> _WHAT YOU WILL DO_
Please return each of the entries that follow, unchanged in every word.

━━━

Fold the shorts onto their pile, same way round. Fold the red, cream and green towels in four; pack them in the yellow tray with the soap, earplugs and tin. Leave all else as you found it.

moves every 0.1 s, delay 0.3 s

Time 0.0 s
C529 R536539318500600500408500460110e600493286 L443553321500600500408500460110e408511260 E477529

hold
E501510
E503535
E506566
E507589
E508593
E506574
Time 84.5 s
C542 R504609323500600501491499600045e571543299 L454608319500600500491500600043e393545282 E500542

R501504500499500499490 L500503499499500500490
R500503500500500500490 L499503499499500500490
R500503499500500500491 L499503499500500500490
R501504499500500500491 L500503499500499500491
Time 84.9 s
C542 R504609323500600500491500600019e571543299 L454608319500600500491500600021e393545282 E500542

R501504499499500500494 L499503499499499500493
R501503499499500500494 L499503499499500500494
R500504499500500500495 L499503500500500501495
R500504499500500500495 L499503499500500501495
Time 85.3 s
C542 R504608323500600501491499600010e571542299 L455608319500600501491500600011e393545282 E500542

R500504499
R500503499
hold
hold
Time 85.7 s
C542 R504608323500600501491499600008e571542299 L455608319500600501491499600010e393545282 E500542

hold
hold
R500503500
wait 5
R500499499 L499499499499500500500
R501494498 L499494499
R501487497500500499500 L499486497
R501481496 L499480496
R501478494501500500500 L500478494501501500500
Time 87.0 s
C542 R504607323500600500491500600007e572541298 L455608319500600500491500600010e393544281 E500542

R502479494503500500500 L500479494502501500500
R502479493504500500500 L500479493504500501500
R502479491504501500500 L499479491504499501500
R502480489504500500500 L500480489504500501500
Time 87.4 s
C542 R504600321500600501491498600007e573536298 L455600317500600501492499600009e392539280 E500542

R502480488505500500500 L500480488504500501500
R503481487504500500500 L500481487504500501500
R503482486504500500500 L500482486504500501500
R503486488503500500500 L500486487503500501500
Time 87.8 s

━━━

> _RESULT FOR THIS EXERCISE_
Fold the shorts onto their pile, same way round. Fold the red, cream and green towels in four; pack them in the yellow tray with the soap, earplugs and tin. Leave all else as you found it.

moves every 0.1 s, delay 0.3 s

Time 0.0 s
C529 R536539318500600500408500460110e600493286 L443553321500600500408500460110e408511260 E477529

hold
E501510
E503535
E506566
E507589
E508593
E506574
Time 84.5 s
C542 R504609323500600501491499600045e571543299 L454608319500600500491500600043e393545282 E500542

R501504500499500499490 L500503499499500500490
R500503500500500500490 L499503499499500500490
R500503499500500500491 L499503499500500500490
R501504499500500500491 L500503499500499500491
Time 84.9 s
C542 R504609323500600500491500600019e571543299 L454608319500600500491500600021e393545282 E500542

R501504499499500500494 L499503499499499500493
R501503499499500500494 L499503499499500500494
R500504499500500500495 L499503500500500501495
R500504499500500500495 L499503499500500501495
Time 85.3 s
C542 R504608323500600501491499600010e571542299 L455608319500600501491500600011e393545282 E500542

R500504499
R500503499
hold
hold
Time 85.7 s
C542 R504608323500600501491499600008e571542299 L455608319500600501491499600010e393545282 E500542

hold
hold
R500503500
wait 5
R500499499 L499499499499500500500
R501494498 L499494499
R501487497500500499500 L499486497
R501481496 L499480496
R501478494501500500500 L500478494501501500500
Time 87.0 s
C542 R504607323500600500491500600007e572541298 L455608319500600500491500600010e393544281 E500542

R502479494503500500500 L500479494502501500500
R502479493504500500500 L500479493504500501500
R502479491504501500500 L499479491504499501500
R502480489504500500500 L500480489504500501500
Time 87.4 s
C542 R504600321500600501491498600007e573536298 L455600317500600501492499600009e392539280 E500542

R502480488505500500500 L500480488504500501500
R503481487504500500500 L500481487504500501500
R503482486504500500500 L500482486504500501500
R503486488503500500500 L500486487503500501500
Time 87.8 s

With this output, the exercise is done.